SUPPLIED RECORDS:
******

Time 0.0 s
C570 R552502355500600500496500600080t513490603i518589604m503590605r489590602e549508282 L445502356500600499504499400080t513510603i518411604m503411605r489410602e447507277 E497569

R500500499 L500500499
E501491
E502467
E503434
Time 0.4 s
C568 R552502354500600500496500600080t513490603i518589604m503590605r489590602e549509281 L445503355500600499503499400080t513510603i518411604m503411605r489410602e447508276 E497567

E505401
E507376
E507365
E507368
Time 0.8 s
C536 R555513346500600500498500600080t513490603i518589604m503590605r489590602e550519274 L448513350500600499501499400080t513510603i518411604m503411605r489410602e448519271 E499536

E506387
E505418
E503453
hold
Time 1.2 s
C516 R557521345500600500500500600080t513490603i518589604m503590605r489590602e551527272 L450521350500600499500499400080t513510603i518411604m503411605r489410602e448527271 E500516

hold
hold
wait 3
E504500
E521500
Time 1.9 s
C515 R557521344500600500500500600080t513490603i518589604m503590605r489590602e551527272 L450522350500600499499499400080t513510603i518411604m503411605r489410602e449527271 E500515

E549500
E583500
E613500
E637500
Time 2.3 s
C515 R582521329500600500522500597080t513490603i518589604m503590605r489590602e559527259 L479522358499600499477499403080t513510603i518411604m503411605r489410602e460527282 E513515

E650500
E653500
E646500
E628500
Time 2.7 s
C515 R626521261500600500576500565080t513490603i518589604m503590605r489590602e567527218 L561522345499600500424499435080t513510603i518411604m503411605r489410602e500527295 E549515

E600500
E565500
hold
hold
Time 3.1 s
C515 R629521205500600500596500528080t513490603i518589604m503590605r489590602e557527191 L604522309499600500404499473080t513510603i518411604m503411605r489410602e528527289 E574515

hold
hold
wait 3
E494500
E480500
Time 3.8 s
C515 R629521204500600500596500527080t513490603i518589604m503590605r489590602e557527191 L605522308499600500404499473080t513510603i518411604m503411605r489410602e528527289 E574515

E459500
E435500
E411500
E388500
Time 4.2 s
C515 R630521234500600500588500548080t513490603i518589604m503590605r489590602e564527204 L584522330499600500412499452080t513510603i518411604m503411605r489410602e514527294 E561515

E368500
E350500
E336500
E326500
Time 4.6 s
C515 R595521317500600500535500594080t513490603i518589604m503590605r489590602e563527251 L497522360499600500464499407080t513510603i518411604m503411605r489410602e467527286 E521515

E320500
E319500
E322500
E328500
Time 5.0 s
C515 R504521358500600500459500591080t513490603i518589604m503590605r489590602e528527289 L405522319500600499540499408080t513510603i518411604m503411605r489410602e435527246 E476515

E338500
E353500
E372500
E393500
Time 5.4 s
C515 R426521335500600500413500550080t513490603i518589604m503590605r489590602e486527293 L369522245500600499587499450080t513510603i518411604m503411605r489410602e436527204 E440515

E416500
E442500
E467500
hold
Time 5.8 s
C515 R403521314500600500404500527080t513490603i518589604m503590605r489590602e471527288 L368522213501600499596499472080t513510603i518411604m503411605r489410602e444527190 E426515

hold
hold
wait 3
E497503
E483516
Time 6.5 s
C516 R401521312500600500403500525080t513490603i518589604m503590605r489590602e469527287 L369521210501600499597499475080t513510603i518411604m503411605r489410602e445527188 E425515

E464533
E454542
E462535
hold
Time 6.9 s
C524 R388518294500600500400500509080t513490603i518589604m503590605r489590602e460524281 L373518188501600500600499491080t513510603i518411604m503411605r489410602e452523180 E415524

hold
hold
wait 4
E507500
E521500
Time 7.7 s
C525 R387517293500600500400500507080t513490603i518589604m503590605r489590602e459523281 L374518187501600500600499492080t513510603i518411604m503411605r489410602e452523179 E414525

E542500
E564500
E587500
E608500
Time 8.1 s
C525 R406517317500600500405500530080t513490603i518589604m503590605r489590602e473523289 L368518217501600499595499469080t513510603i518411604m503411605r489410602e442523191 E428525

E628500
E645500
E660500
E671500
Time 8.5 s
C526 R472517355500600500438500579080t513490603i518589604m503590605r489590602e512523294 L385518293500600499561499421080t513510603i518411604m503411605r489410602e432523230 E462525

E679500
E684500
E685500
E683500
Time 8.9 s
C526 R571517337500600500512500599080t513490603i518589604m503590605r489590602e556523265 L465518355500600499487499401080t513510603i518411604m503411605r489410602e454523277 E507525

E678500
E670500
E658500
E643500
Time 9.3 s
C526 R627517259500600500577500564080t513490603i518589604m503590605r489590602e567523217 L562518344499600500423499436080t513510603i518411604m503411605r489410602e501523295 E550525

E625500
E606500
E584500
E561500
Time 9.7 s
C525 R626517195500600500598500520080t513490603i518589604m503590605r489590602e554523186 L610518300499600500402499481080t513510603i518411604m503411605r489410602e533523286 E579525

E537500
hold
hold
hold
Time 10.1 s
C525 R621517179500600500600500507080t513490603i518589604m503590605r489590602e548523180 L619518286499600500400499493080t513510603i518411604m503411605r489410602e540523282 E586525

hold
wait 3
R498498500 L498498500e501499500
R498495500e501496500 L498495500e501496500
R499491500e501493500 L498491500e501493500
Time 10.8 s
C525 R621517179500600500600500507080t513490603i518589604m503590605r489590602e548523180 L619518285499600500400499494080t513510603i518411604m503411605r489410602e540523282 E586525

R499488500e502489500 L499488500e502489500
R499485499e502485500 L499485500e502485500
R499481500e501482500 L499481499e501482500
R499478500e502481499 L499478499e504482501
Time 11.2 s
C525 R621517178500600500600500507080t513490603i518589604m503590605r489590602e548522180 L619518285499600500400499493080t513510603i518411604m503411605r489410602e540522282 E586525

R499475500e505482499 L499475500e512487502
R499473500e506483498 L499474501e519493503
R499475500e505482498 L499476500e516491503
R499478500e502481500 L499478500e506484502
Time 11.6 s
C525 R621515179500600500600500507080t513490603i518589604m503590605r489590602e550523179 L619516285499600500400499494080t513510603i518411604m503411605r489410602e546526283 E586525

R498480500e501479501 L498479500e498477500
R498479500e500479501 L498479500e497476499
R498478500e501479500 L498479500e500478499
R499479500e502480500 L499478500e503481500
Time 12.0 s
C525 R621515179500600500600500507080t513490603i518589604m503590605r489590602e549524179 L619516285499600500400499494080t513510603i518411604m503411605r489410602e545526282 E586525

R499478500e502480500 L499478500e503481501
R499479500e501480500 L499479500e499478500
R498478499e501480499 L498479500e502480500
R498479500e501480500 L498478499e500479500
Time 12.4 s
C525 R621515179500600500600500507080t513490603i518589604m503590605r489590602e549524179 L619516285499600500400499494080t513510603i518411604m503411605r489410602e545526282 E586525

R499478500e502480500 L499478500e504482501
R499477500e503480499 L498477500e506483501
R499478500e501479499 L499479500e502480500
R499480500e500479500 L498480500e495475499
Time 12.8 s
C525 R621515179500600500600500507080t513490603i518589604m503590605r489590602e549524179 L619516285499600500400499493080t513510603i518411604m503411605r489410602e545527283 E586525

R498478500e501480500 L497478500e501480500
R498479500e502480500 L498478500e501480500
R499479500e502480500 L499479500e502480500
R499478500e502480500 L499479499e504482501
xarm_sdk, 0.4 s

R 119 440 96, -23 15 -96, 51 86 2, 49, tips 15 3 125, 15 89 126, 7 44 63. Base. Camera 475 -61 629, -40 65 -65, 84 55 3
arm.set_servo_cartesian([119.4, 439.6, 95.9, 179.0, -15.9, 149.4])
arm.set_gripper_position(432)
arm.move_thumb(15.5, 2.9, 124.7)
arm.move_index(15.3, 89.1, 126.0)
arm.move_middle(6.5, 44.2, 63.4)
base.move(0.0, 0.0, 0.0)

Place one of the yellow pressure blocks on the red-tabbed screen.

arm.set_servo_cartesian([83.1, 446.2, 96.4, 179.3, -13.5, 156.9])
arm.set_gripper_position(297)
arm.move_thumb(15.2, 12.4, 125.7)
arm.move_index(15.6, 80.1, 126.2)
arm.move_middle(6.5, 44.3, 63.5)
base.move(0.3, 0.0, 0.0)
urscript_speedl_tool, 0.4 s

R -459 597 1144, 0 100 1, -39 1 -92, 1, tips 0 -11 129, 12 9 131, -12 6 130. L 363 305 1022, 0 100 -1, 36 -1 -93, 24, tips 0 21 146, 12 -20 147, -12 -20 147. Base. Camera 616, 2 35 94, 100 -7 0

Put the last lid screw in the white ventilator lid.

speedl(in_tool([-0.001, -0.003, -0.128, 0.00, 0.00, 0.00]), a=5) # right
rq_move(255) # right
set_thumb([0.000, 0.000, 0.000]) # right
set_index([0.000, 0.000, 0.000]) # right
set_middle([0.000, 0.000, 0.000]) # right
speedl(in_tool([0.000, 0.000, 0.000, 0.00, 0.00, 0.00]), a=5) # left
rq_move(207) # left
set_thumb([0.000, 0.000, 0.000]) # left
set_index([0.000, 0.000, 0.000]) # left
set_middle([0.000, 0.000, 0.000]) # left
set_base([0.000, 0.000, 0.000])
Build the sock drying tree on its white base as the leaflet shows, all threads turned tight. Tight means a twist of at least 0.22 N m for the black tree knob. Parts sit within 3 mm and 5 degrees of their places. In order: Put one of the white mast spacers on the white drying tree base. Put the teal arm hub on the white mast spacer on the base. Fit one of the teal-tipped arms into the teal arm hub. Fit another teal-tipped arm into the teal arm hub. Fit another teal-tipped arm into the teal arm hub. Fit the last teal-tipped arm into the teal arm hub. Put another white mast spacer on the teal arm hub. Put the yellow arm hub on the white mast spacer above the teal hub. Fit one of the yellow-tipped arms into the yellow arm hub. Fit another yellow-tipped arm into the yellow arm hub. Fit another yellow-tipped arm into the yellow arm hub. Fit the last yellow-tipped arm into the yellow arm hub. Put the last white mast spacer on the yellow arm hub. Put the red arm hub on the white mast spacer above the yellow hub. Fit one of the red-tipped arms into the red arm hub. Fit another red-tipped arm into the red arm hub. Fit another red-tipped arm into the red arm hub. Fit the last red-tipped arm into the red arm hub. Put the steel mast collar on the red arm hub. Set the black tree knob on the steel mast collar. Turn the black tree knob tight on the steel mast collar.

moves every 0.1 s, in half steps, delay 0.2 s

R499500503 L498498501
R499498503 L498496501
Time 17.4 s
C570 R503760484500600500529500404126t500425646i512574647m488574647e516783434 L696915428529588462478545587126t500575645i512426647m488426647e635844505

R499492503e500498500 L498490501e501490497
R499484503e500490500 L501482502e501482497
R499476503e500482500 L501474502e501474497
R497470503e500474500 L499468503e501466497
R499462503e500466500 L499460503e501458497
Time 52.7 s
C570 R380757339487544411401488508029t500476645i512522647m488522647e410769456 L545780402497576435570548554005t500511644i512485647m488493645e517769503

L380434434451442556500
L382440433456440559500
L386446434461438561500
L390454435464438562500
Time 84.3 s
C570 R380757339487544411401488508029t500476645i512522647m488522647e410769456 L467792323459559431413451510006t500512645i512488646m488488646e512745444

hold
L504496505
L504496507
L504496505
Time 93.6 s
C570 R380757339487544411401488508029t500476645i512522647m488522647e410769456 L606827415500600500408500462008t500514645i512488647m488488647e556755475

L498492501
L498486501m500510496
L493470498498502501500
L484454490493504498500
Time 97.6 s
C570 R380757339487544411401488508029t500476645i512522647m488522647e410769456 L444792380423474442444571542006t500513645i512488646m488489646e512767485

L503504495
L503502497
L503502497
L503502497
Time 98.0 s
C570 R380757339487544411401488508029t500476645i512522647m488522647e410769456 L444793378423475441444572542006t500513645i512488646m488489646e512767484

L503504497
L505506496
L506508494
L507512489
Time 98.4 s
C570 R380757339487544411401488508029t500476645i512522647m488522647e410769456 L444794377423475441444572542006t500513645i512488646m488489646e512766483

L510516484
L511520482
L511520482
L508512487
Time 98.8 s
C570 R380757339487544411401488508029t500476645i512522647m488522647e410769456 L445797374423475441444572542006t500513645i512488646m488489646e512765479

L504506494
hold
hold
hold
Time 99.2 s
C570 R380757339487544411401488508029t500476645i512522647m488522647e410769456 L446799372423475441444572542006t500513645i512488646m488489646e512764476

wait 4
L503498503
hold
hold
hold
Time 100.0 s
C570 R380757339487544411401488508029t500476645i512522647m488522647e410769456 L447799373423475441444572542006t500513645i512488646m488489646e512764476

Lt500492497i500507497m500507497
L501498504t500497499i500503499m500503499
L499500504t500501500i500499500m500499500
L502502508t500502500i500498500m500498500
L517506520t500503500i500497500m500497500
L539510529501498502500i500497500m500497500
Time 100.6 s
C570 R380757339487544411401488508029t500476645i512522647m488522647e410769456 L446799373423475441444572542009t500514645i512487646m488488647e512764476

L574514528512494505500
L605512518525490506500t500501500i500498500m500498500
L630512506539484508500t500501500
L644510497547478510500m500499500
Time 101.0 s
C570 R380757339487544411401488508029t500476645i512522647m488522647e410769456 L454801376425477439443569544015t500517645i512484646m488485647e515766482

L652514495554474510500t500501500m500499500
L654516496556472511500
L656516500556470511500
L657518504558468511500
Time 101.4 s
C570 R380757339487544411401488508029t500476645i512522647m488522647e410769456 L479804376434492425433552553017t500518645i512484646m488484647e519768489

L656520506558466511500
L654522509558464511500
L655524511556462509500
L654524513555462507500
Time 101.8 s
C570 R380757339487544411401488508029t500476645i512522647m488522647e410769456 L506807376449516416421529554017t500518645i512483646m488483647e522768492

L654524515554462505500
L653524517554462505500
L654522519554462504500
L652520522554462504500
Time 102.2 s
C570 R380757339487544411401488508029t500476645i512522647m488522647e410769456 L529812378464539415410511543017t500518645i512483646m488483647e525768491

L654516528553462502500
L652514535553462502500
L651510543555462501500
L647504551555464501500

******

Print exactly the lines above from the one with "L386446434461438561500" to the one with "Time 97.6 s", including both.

L386446434461438561500
L390454435464438562500
Time 84.3 s
C570 R380757339487544411401488508029t500476645i512522647m488522647e410769456 L467792323459559431413451510006t500512645i512488646m488488646e512745444

hold
L504496505
L504496507
L504496505
Time 93.6 s
C570 R380757339487544411401488508029t500476645i512522647m488522647e410769456 L606827415500600500408500462008t500514645i512488647m488488647e556755475

L498492501
L498486501m500510496
L493470498498502501500
L484454490493504498500
Time 97.6 s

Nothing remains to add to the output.